SUMMARY: Networker Disaster Recovery Fails

From: Damon_LaCaille@dgii.com
Date: Thu Nov 19 1998 - 09:39:35 CST


Sun-Managers:

My original post is listed at the end of the message, but in a nutshell I
was inquiring into the problems that Networker has when completely
restoring a system from scratch. I had terrible problems with the system
being corrupt after I tried to recover from the Networker server.

Two people hit the solution right on the head, but both had different ways
of going about it, and instead of repeating what they said, I'll just
include them. To summarize, the first one (from Birger Wethne) you need to
boot off of cd-rom, get networking running, then drop out of the install
and mount/load/run the networker client. The second one (from Mark Fromm)
you would take the disk(s) out of the dead box, mount them into a currently
working Sun box, start the networker client restoring to the newly mounted
drives, relocating the data to the mounted partitions.

The whole problem was trying to restore to a non-quiescent system, most
likely the /etc file and /usr directory have files that should not be
touched during run-time. So both solutions really get around this by
booting off of alternate media, then mounting the drive, and restoring to
the mounted drive which is not being used by the system.

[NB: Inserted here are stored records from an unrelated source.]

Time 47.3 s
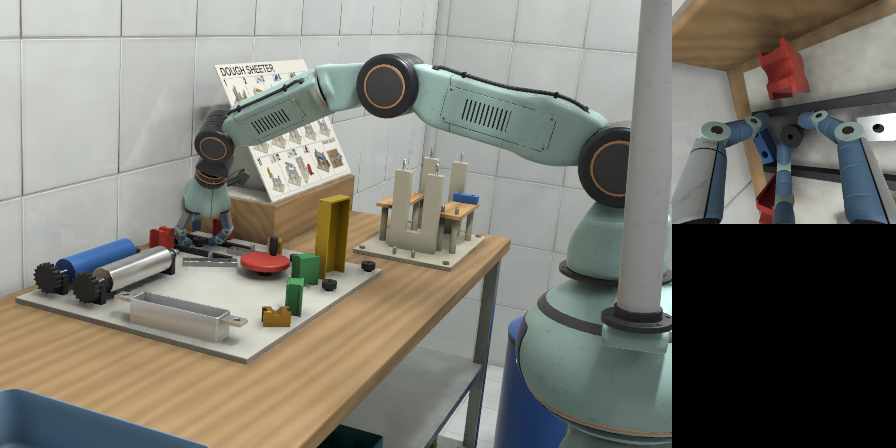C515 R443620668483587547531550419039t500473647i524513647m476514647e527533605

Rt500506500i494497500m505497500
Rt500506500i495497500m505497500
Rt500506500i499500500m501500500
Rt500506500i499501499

It appears many many people have had problems with disaster recovery and
Networker, but with these two solutions, I've successfully restored my
system without any problems, and it's back to 100%. Thanks in addition to
all of the following people who responded:

Rich Kulawiec (rsk@gsp.org)
ganeshan@gcs.com.au
Niall Obroin (nobroin@sced.esoc.esa.de)
Steve Boronski (spb@stoke.gov.uk)
James Wendling (jbwendl@bnpcn.com)
Sean Ward (sdward@uswest.com) (Thanks Sean for the detailed help!)

==============================================
(Mark Fromm's response)

Greetings,

The way I have accomplished this (total recovery of networker client) is:

1. Take boot disk for hosed Networker client, put on a working Networker
     client with the same OS and architecture (so the
     /usr/platform/"arch"/lib/fs/ufs/bootblk file matches)

2. Partition disk, create file systems on the disk using the working
client.

3. Restore the "dead" clients files (including OS) using a recover path
     pointing to the mounted disk drive on the working client.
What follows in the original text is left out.